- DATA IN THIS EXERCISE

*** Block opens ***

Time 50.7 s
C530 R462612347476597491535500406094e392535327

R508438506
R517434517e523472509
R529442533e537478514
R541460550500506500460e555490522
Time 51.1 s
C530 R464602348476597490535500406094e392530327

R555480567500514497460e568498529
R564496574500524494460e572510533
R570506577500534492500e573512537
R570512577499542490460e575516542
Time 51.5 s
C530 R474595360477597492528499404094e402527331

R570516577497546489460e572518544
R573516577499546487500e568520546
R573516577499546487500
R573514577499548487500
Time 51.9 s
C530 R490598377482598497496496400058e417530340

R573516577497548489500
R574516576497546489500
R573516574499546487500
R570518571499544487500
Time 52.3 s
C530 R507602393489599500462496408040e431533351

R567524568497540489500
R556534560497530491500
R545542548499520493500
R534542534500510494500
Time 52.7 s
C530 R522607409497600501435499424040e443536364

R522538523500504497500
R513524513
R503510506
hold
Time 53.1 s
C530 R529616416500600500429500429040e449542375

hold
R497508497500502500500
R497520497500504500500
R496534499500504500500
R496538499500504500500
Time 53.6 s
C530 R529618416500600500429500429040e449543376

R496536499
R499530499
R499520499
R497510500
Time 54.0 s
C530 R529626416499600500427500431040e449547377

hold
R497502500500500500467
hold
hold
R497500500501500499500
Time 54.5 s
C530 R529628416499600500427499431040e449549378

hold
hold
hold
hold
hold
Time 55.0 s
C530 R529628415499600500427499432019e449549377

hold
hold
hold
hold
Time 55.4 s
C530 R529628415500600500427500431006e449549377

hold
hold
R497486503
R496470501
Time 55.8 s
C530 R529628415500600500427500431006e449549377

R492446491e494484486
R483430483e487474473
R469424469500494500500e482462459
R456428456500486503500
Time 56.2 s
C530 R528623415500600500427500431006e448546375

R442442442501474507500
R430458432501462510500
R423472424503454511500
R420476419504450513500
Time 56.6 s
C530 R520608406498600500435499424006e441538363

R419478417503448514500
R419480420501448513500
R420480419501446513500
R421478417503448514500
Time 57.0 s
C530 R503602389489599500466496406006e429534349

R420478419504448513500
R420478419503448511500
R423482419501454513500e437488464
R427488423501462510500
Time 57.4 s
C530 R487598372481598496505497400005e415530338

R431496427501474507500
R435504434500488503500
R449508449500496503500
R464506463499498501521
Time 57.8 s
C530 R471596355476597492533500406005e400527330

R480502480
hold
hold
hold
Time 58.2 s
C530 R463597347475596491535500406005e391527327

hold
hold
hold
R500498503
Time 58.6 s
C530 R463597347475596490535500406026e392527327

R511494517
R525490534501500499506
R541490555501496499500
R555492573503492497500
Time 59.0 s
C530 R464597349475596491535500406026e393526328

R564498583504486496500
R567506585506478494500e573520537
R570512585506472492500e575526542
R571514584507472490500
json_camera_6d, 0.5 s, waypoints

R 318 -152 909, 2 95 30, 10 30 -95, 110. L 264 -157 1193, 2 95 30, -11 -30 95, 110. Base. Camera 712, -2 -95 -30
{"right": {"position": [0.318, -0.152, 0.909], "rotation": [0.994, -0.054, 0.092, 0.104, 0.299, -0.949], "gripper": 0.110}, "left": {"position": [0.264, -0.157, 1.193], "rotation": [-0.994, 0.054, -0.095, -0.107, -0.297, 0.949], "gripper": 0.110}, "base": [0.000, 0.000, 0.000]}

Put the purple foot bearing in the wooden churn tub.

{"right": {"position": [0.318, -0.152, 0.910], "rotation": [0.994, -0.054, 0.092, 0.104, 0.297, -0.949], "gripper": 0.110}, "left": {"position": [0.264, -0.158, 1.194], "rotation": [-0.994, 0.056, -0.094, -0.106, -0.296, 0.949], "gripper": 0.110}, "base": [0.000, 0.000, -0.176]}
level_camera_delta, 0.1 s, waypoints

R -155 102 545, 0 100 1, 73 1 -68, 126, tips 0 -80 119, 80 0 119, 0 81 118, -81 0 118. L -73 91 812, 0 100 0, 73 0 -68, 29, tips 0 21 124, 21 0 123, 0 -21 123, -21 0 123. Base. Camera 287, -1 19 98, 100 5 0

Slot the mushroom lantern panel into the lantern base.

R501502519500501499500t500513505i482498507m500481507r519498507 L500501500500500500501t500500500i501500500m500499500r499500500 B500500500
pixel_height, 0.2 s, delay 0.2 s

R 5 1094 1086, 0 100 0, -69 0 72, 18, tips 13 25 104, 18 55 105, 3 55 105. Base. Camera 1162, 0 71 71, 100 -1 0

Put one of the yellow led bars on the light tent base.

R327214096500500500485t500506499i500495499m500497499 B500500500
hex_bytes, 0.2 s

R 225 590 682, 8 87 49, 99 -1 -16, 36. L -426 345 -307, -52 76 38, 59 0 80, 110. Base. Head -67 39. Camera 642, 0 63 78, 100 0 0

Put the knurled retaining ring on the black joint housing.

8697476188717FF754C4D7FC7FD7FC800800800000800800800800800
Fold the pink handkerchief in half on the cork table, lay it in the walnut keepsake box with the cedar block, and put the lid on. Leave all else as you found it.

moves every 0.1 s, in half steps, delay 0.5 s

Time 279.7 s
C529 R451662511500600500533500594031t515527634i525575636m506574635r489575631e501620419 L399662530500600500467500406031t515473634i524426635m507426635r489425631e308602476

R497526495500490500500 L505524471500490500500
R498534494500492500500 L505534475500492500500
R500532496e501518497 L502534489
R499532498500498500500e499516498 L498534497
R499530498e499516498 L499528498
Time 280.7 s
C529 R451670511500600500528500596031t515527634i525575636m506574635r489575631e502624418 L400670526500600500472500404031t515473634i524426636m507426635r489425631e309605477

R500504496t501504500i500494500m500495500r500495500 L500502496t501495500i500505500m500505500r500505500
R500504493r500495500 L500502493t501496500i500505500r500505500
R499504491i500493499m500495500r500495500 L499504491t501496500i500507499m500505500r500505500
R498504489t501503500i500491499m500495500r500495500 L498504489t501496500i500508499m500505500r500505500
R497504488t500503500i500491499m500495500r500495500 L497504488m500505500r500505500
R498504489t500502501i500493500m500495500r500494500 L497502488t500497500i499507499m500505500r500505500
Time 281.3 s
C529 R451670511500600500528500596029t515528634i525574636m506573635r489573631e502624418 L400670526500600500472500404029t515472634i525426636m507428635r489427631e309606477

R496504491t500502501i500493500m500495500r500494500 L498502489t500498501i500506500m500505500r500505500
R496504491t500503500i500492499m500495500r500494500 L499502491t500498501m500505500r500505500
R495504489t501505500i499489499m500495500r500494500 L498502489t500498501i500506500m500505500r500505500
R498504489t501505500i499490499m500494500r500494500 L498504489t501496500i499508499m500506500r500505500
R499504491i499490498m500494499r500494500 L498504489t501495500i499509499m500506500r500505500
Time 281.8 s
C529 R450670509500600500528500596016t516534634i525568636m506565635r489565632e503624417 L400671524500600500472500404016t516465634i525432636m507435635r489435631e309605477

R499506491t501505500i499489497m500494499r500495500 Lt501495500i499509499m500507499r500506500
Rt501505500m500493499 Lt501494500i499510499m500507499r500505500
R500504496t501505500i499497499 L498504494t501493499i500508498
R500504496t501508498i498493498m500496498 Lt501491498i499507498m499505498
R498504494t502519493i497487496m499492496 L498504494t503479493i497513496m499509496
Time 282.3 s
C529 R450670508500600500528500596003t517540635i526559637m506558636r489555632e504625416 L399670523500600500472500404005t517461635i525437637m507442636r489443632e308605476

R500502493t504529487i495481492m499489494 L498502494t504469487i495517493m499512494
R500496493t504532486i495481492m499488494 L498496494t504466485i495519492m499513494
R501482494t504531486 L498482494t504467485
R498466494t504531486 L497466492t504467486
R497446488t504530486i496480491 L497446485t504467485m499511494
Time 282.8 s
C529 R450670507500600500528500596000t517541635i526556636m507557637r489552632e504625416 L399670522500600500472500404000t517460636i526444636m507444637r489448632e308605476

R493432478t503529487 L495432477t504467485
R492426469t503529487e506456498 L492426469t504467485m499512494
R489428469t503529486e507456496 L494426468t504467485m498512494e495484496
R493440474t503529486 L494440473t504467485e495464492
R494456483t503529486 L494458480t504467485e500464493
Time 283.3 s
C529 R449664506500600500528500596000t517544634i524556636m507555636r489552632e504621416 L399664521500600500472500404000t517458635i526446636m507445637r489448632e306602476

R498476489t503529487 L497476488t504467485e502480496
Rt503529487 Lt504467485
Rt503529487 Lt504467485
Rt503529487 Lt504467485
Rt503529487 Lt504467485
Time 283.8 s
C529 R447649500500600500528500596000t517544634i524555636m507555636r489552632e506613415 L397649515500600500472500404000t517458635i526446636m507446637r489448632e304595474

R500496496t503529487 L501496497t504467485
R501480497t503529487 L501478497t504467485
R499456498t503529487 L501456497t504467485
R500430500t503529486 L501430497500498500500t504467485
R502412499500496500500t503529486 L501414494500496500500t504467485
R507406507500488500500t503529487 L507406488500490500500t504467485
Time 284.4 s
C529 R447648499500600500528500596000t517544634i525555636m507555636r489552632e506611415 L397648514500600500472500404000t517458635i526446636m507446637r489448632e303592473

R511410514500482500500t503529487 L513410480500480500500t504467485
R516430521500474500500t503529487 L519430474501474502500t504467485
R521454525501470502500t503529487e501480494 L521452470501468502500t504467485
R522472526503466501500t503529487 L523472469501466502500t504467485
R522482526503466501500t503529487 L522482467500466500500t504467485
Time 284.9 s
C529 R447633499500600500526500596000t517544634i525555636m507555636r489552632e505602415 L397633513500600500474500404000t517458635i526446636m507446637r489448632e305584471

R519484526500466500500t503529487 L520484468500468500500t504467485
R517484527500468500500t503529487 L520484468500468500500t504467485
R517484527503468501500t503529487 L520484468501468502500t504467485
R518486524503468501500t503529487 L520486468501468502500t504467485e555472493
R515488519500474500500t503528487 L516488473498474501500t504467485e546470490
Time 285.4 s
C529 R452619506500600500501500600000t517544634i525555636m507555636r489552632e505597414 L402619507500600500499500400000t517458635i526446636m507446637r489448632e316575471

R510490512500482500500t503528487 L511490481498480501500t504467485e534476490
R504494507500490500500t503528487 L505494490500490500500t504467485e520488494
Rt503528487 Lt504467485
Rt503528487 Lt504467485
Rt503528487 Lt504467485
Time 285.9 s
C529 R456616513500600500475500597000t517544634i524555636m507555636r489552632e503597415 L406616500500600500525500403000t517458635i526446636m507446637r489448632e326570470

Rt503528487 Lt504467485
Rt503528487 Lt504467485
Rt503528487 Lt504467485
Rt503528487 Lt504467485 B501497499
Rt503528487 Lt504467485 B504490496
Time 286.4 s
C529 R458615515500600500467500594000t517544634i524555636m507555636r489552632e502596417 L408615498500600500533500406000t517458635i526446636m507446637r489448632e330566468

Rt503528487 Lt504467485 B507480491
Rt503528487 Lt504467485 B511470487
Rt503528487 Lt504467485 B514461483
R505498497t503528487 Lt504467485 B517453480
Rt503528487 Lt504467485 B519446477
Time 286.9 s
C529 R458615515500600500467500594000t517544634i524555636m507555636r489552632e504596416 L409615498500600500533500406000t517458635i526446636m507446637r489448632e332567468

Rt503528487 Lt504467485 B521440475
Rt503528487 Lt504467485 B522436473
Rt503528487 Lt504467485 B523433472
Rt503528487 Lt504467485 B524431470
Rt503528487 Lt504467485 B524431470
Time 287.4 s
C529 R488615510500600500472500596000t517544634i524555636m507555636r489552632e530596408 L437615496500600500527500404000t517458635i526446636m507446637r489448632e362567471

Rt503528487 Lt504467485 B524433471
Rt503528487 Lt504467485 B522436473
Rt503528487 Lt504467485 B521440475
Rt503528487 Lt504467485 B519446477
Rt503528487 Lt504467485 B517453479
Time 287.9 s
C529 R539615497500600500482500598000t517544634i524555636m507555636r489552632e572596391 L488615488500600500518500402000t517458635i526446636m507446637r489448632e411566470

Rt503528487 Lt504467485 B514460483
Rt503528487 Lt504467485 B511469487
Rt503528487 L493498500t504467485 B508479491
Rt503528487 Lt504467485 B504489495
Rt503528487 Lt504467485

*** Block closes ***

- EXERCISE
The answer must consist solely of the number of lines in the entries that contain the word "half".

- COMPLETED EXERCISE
2